По его лицу было видно: старается сосчитать, сколько ей. Но это не входило в ее планы. Ей нужно только, чтобы он принял к сведению этот факт, а не раздумывал над ним.
— Начну преподавать. Может быть, открою балетную школу. А в театре… в театре роль моя сведется к тому, что балеты буду ставить.
Он терпеливо все выслушал. И критические замечания о польском балете, и в чем причины его упадка, и оценку отдельных талантов: польский балет всегда ими блистал.

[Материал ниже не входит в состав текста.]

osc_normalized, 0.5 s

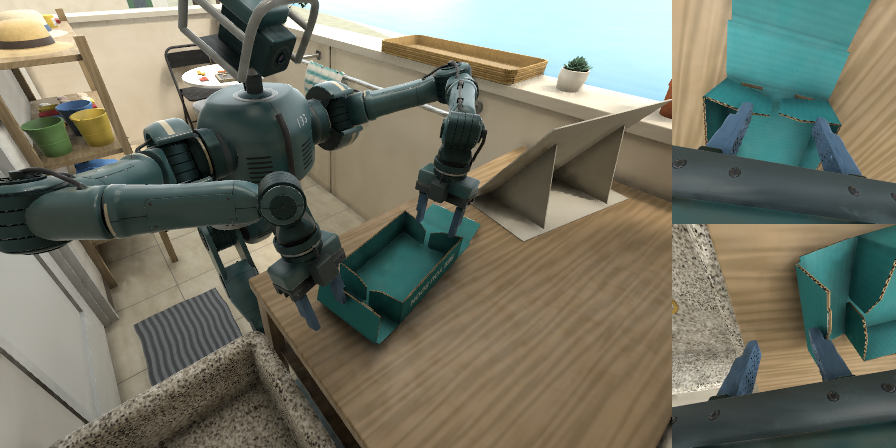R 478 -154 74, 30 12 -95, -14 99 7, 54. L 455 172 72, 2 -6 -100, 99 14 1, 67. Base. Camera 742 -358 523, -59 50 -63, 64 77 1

— Если я правильно тебя понял, — заключил он, — ты пришла меня успокоить относительно твоих выступлений. Благодарю. Но если ты переменишь свое решение, не считай себя ничем связанной. Пожалуйста, танцуй. Танцуй открыто, как в Париже. И можешь не приходить и не объяснять, почему ты не сдержала слово. Вообще я освобождаю тебя от родственного долга навещать меня.

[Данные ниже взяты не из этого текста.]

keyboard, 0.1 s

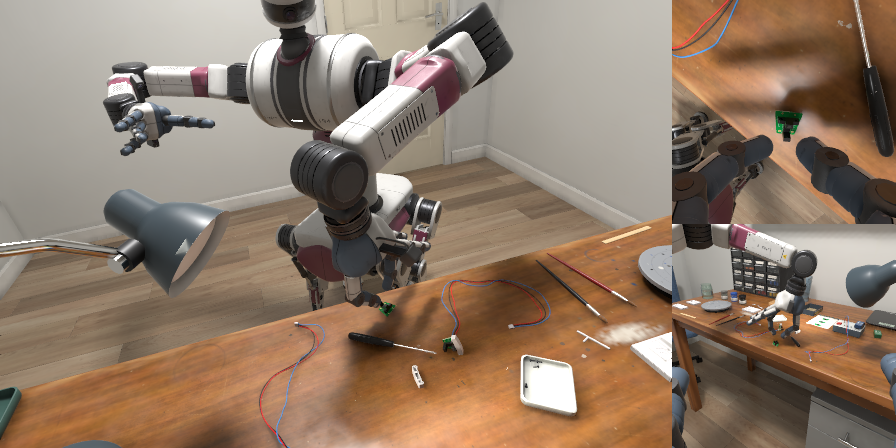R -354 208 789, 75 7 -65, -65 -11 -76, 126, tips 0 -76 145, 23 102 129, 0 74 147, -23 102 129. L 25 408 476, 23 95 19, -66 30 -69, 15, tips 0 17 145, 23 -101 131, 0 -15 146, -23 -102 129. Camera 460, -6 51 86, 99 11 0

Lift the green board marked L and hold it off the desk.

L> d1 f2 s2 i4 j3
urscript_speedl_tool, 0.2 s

Он был еще неприятнее, чем представлялось ей по воспоминаниям. Нетерпимое, враждебное отношение ко всему, о чем ни заходила речь, вывело ее из равновесия. Но она сделала над собой усилие.
— Нет, дядя, вы ошиблись! Я к вам с просьбой пришла.

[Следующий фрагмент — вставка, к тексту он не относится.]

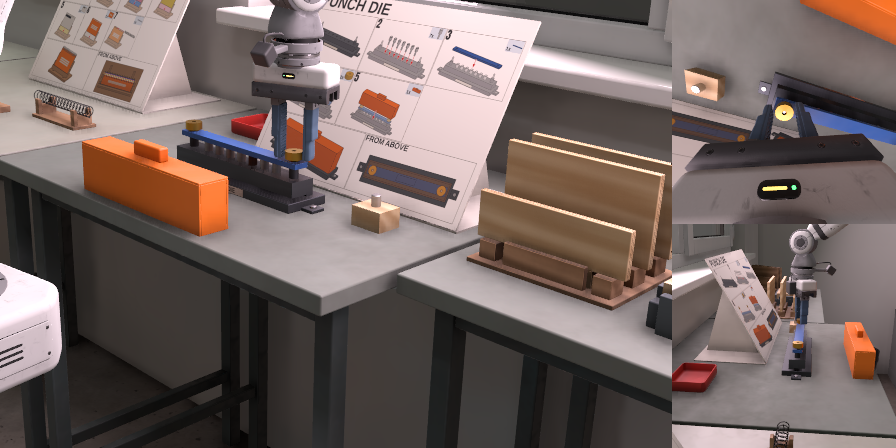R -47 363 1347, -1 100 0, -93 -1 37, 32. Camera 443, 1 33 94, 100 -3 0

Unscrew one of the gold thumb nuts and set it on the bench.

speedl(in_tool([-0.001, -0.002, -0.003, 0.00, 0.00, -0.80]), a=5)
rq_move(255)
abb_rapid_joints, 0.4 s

Не давая сказать, в чем же просьба, он перебил:
— Единственное, что я могу для тебя сделать, это избавить от унижения.
— Не понимаю.
— Получать отказ, по-моему, унизительно. А я всем отказываю, всем подряд, кто только ни просит меня о протекции в расчете на мои политические связи и служебное положение.
Иоанна засмеялась было, но тотчас смолкла. Мысль о просьбе, которая привела ее к дяде, не настраивала на веселый лад.
— Нет, нет, — сказала она тихо. — Я хотела попросить вас совсем о другом.
Но стоило ей заговорить, как уверенность покинула ее. Запинаясь на каждом слове, кое-как изложила она главное: ей кажется, пора уже родным с ней помириться. Столько лет прошло, из близких мало кто в живых остался, все переменилось. Мать с сестрами могли бы уже предать забвению ее опрометчивый шаг.
— И ты считаешь, я могу быть в этом деле посредником?
Да, она так считала. Он ничего не ответил. Только посмотрел в ее сторону. Иоанне показалось, что он глядит сквозь нее на какой-то неведомый предмет.
— Счастья этот шаг мне не принес! — прибавила она.
— Слышал. Кажется, и следующие шаги тоже?
Она покраснела. На глаза у нее навернулись слезы. Она достала носовой платок. Трудно было понять, заметил ли он, какое впечатление произвели его слова на Иоанну. Но бесстрастный тон рассеял все ее иллюзии.